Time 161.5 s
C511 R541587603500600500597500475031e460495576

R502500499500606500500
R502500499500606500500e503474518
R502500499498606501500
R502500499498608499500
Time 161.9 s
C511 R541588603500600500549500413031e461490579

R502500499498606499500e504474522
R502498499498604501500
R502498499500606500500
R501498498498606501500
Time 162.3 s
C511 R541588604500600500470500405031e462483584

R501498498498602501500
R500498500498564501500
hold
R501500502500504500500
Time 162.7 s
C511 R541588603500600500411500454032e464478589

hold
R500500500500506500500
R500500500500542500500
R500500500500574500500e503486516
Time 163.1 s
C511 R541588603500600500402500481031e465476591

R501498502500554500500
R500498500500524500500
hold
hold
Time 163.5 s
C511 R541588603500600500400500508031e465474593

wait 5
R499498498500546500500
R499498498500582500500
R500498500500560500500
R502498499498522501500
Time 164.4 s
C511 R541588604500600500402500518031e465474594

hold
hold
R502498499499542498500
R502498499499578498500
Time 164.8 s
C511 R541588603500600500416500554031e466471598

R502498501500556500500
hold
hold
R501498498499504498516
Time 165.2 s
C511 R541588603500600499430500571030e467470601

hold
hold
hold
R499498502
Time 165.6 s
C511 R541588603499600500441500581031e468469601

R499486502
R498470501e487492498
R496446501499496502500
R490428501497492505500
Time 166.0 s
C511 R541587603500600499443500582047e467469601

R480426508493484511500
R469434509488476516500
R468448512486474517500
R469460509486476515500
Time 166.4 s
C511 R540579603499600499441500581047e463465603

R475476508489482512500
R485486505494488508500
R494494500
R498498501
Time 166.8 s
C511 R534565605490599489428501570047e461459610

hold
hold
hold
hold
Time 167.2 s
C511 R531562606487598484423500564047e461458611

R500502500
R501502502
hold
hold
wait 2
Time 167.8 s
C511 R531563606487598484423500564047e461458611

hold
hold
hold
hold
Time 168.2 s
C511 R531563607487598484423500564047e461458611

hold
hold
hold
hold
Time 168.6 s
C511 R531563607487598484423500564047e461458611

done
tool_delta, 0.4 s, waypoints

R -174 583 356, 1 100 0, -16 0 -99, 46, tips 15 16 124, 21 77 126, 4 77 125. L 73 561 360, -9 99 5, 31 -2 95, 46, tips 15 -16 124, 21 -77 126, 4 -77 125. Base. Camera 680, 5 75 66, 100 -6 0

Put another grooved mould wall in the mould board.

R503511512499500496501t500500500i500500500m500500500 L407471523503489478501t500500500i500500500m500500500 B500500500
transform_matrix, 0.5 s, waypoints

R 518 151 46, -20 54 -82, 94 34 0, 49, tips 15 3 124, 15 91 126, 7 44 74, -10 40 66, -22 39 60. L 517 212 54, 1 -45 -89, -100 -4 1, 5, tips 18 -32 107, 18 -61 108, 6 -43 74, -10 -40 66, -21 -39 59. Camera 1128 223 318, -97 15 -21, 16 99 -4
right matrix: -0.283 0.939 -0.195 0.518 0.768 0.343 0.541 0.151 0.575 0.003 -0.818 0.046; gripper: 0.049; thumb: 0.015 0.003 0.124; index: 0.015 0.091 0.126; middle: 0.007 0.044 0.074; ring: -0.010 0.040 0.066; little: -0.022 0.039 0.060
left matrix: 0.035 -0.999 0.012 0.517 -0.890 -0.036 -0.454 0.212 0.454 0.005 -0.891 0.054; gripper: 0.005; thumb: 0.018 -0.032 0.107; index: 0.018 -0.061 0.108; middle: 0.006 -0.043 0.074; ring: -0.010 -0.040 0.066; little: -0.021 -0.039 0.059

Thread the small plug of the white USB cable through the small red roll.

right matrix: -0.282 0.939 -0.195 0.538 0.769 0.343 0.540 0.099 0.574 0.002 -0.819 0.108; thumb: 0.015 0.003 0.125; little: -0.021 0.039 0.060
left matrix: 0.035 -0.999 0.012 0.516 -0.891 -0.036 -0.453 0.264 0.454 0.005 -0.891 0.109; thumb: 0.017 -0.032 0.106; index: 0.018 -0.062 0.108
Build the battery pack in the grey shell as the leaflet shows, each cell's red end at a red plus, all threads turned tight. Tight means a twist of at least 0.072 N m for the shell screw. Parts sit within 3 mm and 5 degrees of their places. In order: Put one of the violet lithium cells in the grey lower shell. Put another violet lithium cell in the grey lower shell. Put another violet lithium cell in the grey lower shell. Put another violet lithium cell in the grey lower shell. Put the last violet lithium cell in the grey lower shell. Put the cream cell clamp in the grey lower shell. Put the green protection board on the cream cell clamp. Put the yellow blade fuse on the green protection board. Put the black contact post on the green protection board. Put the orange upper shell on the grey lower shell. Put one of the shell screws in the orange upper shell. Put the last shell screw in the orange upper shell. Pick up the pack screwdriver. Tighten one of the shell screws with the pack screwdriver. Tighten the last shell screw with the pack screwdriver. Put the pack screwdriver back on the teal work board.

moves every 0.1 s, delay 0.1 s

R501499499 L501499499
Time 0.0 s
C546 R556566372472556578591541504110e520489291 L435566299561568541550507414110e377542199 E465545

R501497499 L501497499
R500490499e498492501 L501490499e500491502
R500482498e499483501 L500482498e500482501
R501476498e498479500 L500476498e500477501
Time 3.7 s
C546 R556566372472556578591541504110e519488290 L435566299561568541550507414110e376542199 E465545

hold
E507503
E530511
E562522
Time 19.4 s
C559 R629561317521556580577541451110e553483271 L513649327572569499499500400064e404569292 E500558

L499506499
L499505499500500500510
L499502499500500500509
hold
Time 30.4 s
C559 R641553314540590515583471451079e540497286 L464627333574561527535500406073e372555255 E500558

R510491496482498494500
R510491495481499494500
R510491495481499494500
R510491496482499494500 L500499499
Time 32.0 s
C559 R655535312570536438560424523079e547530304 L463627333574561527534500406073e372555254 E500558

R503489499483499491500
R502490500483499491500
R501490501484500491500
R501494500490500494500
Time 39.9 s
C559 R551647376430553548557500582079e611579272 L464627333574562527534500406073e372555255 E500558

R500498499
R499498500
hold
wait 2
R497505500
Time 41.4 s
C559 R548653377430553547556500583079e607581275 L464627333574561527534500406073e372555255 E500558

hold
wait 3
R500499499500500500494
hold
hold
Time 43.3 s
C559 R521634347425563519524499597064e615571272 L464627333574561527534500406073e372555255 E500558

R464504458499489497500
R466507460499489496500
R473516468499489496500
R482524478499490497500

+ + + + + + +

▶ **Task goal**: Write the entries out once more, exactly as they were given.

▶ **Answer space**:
Time 161.5 s
C511 R541587603500600500597500475031e460495576

R502500499500606500500
R502500499500606500500e503474518
R502500499498606501500
R502500499498608499500
Time 161.9 s
C511 R541588603500600500549500413031e461490579

R502500499498606499500e504474522
R502498499498604501500
R502498499500606500500
R501498498498606501500
Time 162.3 s
C511 R541588604500600500470500405031e462483584

R501498498498602501500
R500498500498564501500
hold
R501500502500504500500
Time 162.7 s
C511 R541588603500600500411500454032e464478589

hold
R500500500500506500500
R500500500500542500500
R500500500500574500500e503486516
Time 163.1 s
C511 R541588603500600500402500481031e465476591

R501498502500554500500
R500498500500524500500
hold
hold
Time 163.5 s
C511 R541588603500600500400500508031e465474593

wait 5
R499498498500546500500
R499498498500582500500
R500498500500560500500
R502498499498522501500
Time 164.4 s
C511 R541588604500600500402500518031e465474594

hold
hold
R502498499499542498500
R502498499499578498500
Time 164.8 s
C511 R541588603500600500416500554031e466471598

R502498501500556500500
hold
hold
R501498498499504498516
Time 165.2 s
C511 R541588603500600499430500571030e467470601

hold
hold
hold
R499498502
Time 165.6 s
C511 R541588603499600500441500581031e468469601

R499486502
R498470501e487492498
R496446501499496502500
R490428501497492505500
Time 166.0 s
C511 R541587603500600499443500582047e467469601

R480426508493484511500
R469434509488476516500
R468448512486474517500
R469460509486476515500
Time 166.4 s
C511 R540579603499600499441500581047e463465603

R475476508489482512500
R485486505494488508500
R494494500
R498498501
Time 166.8 s
C511 R534565605490599489428501570047e461459610

hold
hold
hold
hold
Time 167.2 s
C511 R531562606487598484423500564047e461458611

R500502500
R501502502
hold
hold
wait 2
Time 167.8 s
C511 R531563606487598484423500564047e461458611

hold
hold
hold
hold
Time 168.2 s
C511 R531563607487598484423500564047e461458611

hold
hold
hold
hold
Time 168.6 s
C511 R531563607487598484423500564047e461458611

done
tool_delta, 0.4 s, waypoints

R -174 583 356, 1 100 0, -16 0 -99, 46, tips 15 16 124, 21 77 126, 4 77 125. L 73 561 360, -9 99 5, 31 -2 95, 46, tips 15 -16 124, 21 -77 126, 4 -77 125. Base. Camera 680, 5 75 66, 100 -6 0

Put another grooved mould wall in the mould board.

R503511512499500496501t500500500i500500500m500500500 L407471523503489478501t500500500i500500500m500500500 B500500500
transform_matrix, 0.5 s, waypoints

R 518 151 46, -20 54 -82, 94 34 0, 49, tips 15 3 124, 15 91 126, 7 44 74, -10 40 66, -22 39 60. L 517 212 54, 1 -45 -89, -100 -4 1, 5, tips 18 -32 107, 18 -61 108, 6 -43 74, -10 -40 66, -21 -39 59. Camera 1128 223 318, -97 15 -21, 16 99 -4
right matrix: -0.283 0.939 -0.195 0.518 0.768 0.343 0.541 0.151 0.575 0.003 -0.818 0.046; gripper: 0.049; thumb: 0.015 0.003 0.124; index: 0.015 0.091 0.126; middle: 0.007 0.044 0.074; ring: -0.010 0.040 0.066; little: -0.022 0.039 0.060
left matrix: 0.035 -0.999 0.012 0.517 -0.890 -0.036 -0.454 0.212 0.454 0.005 -0.891 0.054; gripper: 0.005; thumb: 0.018 -0.032 0.107; index: 0.018 -0.061 0.108; middle: 0.006 -0.043 0.074; ring: -0.010 -0.040 0.066; little: -0.021 -0.039 0.059

Thread the small plug of the white USB cable through the small red roll.

right matrix: -0.282 0.939 -0.195 0.538 0.769 0.343 0.540 0.099 0.574 0.002 -0.819 0.108; thumb: 0.015 0.003 0.125; little: -0.021 0.039 0.060
left matrix: 0.035 -0.999 0.012 0.516 -0.891 -0.036 -0.453 0.264 0.454 0.005 -0.891 0.109; thumb: 0.017 -0.032 0.106; index: 0.018 -0.062 0.108
Build the battery pack in the grey shell as the leaflet shows, each cell's red end at a red plus, all threads turned tight. Tight means a twist of at least 0.072 N m for the shell screw. Parts sit within 3 mm and 5 degrees of their places. In order: Put one of the violet lithium cells in the grey lower shell. Put another violet lithium cell in the grey lower shell. Put another violet lithium cell in the grey lower shell. Put another violet lithium cell in the grey lower shell. Put the last violet lithium cell in the grey lower shell. Put the cream cell clamp in the grey lower shell. Put the green protection board on the cream cell clamp. Put the yellow blade fuse on the green protection board. Put the black contact post on the green protection board. Put the orange upper shell on the grey lower shell. Put one of the shell screws in the orange upper shell. Put the last shell screw in the orange upper shell. Pick up the pack screwdriver. Tighten one of the shell screws with the pack screwdriver. Tighten the last shell screw with the pack screwdriver. Put the pack screwdriver back on the teal work board.

moves every 0.1 s, delay 0.1 s

R501499499 L501499499
Time 0.0 s
C546 R556566372472556578591541504110e520489291 L435566299561568541550507414110e377542199 E465545

R501497499 L501497499
R500490499e498492501 L501490499e500491502
R500482498e499483501 L500482498e500482501
R501476498e498479500 L500476498e500477501
Time 3.7 s
C546 R556566372472556578591541504110e519488290 L435566299561568541550507414110e376542199 E465545

hold
E507503
E530511
E562522
Time 19.4 s
C559 R629561317521556580577541451110e553483271 L513649327572569499499500400064e404569292 E500558

L499506499
L499505499500500500510
L499502499500500500509
hold
Time 30.4 s
C559 R641553314540590515583471451079e540497286 L464627333574561527535500406073e372555255 E500558

R510491496482498494500
R510491495481499494500
R510491495481499494500
R510491496482499494500 L500499499
Time 32.0 s
C559 R655535312570536438560424523079e547530304 L463627333574561527534500406073e372555254 E500558

R503489499483499491500
R502490500483499491500
R501490501484500491500
R501494500490500494500
Time 39.9 s
C559 R551647376430553548557500582079e611579272 L464627333574562527534500406073e372555255 E500558

R500498499
R499498500
hold
wait 2
R497505500
Time 41.4 s
C559 R548653377430553547556500583079e607581275 L464627333574561527534500406073e372555255 E500558

hold
wait 3
R500499499500500500494
hold
hold
Time 43.3 s
C559 R521634347425563519524499597064e615571272 L464627333574561527534500406073e372555255 E500558

R464504458499489497500
R466507460499489496500
R473516468499489496500
R482524478499490497500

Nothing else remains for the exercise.